The tech stocks in the S&P 500 are down 19.8% for the year through Tuesday, while communications services stocks in the index tumbled even more, 24.1%. The rest of the S&P 500 fell only 6.9%.

Tech-oriented stocks have struggled in large part because interest rates have shot to their highest level in years. The 10-year Treasury yield, for example, topped 2.90% recently after starting the year at 1.51%, though it’s receded in recent days. Yields have surged as the Federal Reserve prepares to raise short-term rates sharply to stamp out high inflation. It’s also planning other moves to push longer-term rates upward.

Higher interest rates are a drag on all kinds of investments. Now that a 10-year Treasury is close to offering a real return for the first time since the pandemic, after taking inflation into account, investors can make money by parking in safe bonds.

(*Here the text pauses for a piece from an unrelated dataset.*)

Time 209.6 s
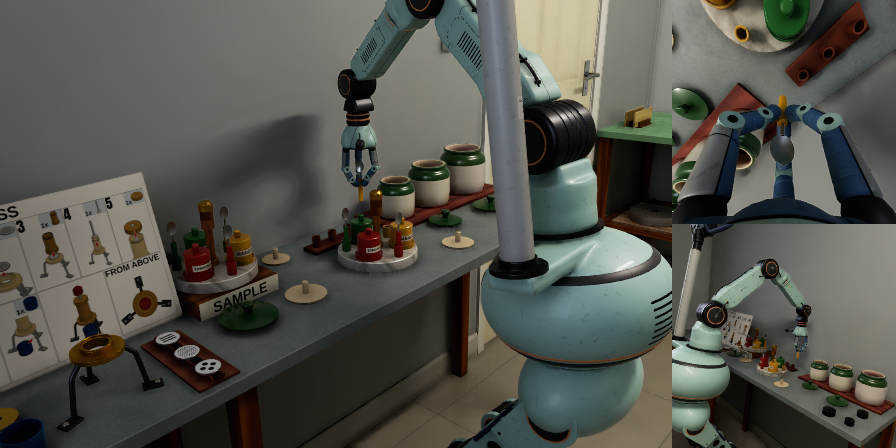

That makes them less willing to pay high prices for riskier investments. High-growth, tech-oriented stocks are now taking the hardest hits because their prices earlier soared the highest.

Netflix, for example, began 2022 with a stock price trading at 45.6 times its expected earnings per share over the ensuing 12 months. That was more than double what investors were willing to pay for each $1 of expected earnings from the overall S&P 500.

Investors were comfortable paying such high prices for Netflix and tech stocks generally when interest rates were super-low. They also were willing to stretch for stocks of companies that were able to grow strongly, even when the overall economy was hurting.

But now rates are rising and continued growth looks less assured. Netflix recently reported a drop in its number of subscribers for the first three months of the year, for example, with more losses expected in the spring. People have more options for entertainment now that pandemic restrictions are being relaxed.

Google’s parent company Alphabet said Tuesday that its revenue growth last quarter slowed to its lowest pace since 2020. Analysts highlighted slowdowns in search and at YouTube in particular.

Stocks of semiconductor companies have also been big laggards this year, partly on worries that demand for smartphones, personal computers and other hardware will flag after sales exploded during the pandemic. An index of semiconductor stocks has dropped 26.3% this year, a sharp fall after it soared more than 40% for three straight years.